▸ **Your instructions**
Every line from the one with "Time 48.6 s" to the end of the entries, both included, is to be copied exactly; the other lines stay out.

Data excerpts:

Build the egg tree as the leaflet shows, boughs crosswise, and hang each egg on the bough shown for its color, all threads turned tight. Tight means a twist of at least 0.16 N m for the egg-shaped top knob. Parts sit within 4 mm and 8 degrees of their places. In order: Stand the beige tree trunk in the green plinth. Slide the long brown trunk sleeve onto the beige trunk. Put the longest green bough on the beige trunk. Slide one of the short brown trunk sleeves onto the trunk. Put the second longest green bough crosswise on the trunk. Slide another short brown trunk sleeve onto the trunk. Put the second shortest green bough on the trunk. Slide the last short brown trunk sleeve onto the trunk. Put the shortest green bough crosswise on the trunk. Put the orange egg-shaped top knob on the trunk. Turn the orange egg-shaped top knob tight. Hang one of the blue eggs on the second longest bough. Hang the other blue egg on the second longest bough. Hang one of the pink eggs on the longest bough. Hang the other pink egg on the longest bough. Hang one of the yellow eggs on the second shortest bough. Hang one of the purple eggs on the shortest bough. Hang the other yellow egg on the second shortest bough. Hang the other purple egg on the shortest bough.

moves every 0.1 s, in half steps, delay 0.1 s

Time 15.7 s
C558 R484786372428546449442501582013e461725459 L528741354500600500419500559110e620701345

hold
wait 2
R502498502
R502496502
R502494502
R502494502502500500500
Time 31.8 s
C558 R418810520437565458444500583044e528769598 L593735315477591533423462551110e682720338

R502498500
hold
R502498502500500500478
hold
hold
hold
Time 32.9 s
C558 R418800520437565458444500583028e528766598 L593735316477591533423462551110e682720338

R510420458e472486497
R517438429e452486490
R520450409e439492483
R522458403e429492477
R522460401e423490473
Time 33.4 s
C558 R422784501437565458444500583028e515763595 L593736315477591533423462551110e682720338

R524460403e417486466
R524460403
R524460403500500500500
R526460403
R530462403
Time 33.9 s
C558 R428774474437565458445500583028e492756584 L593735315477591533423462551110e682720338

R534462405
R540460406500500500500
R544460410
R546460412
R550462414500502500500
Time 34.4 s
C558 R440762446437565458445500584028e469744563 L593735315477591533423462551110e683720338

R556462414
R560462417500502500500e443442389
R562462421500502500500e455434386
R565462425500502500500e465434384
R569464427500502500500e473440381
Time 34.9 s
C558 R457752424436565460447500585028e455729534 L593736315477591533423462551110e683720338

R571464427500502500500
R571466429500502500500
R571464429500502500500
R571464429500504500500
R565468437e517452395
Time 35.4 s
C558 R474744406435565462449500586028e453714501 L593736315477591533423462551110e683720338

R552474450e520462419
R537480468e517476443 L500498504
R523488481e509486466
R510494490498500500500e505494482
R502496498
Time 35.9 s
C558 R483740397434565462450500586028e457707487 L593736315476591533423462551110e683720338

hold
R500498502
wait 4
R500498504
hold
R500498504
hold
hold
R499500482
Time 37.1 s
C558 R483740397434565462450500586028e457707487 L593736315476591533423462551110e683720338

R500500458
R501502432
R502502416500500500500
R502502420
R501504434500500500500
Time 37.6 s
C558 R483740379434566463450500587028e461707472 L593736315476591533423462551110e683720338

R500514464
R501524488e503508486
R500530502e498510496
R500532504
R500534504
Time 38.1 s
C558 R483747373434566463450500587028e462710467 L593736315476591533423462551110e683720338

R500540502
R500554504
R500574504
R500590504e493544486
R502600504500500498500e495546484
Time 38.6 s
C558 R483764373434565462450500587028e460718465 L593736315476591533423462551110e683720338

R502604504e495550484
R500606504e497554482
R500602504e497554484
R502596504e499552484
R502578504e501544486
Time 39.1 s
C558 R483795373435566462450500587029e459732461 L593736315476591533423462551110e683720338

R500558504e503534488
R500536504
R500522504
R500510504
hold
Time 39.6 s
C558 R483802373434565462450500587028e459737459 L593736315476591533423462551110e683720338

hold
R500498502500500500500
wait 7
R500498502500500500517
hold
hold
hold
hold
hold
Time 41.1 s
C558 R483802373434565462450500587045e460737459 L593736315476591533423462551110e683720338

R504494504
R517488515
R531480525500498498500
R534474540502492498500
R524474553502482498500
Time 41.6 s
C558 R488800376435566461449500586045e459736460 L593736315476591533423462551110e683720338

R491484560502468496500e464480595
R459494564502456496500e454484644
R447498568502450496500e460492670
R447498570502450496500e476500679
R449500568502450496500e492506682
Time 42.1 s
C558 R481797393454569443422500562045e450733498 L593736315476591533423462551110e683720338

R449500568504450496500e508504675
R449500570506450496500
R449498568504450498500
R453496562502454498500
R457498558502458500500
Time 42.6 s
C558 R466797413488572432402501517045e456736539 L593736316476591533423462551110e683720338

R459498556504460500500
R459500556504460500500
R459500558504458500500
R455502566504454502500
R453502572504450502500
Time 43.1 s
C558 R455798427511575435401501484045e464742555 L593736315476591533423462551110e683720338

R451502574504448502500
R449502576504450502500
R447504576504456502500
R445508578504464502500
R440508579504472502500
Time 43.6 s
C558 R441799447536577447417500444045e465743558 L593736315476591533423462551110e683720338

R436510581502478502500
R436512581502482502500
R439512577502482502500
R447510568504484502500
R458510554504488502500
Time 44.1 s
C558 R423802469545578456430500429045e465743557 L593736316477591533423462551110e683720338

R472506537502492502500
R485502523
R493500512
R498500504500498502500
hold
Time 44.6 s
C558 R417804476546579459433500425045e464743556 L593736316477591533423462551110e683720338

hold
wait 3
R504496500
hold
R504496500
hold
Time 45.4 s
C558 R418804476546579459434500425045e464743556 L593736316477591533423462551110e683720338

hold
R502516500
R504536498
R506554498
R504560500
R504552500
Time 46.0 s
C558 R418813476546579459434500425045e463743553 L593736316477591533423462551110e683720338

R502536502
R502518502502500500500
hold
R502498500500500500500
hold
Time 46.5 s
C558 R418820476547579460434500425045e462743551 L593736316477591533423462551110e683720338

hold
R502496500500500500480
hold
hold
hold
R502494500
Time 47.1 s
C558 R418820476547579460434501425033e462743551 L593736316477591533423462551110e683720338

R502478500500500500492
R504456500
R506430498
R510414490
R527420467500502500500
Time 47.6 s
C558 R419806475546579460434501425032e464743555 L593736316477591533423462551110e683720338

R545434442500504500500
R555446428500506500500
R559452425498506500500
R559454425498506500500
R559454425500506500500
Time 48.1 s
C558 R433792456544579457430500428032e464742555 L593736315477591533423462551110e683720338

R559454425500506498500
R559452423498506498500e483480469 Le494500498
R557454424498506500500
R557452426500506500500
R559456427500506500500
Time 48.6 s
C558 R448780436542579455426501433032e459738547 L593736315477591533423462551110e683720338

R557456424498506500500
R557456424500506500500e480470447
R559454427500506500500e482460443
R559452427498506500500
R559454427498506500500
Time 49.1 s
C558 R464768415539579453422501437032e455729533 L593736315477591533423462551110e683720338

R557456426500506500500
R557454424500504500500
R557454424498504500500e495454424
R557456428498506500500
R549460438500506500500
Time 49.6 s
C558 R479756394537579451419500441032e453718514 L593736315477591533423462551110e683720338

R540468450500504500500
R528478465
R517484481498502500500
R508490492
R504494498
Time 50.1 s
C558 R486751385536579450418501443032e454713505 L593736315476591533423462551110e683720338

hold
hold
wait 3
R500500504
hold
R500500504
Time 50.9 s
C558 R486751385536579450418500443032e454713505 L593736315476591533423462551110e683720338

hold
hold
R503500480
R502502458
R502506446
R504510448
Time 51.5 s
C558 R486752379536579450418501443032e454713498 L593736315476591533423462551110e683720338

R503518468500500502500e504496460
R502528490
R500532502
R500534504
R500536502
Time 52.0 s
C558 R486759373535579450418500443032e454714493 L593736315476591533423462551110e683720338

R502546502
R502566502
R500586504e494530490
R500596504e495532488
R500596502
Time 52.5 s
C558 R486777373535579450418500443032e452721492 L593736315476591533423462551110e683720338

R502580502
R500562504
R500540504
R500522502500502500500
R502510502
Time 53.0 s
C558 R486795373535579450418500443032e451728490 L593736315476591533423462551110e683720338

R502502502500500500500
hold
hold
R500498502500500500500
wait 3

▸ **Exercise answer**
Time 48.6 s
C558 R448780436542579455426501433032e459738547 L593736315477591533423462551110e683720338

R557456424498506500500
R557456424500506500500e480470447
R559454427500506500500e482460443
R559452427498506500500
R559454427498506500500
Time 49.1 s
C558 R464768415539579453422501437032e455729533 L593736315477591533423462551110e683720338

R557456426500506500500
R557454424500504500500
R557454424498504500500e495454424
R557456428498506500500
R549460438500506500500
Time 49.6 s
C558 R479756394537579451419500441032e453718514 L593736315477591533423462551110e683720338

R540468450500504500500
R528478465
R517484481498502500500
R508490492
R504494498
Time 50.1 s
C558 R486751385536579450418501443032e454713505 L593736315476591533423462551110e683720338

hold
hold
wait 3
R500500504
hold
R500500504
Time 50.9 s
C558 R486751385536579450418500443032e454713505 L593736315476591533423462551110e683720338

hold
hold
R503500480
R502502458
R502506446
R504510448
Time 51.5 s
C558 R486752379536579450418501443032e454713498 L593736315476591533423462551110e683720338

R503518468500500502500e504496460
R502528490
R500532502
R500534504
R500536502
Time 52.0 s
C558 R486759373535579450418500443032e454714493 L593736315476591533423462551110e683720338

R502546502
R502566502
R500586504e494530490
R500596504e495532488
R500596502
Time 52.5 s
C558 R486777373535579450418500443032e452721492 L593736315476591533423462551110e683720338

R502580502
R500562504
R500540504
R500522502500502500500
R502510502
Time 53.0 s
C558 R486795373535579450418500443032e451728490 L593736315476591533423462551110e683720338

R502502502500500500500
hold
hold
R500498502500500500500
wait 3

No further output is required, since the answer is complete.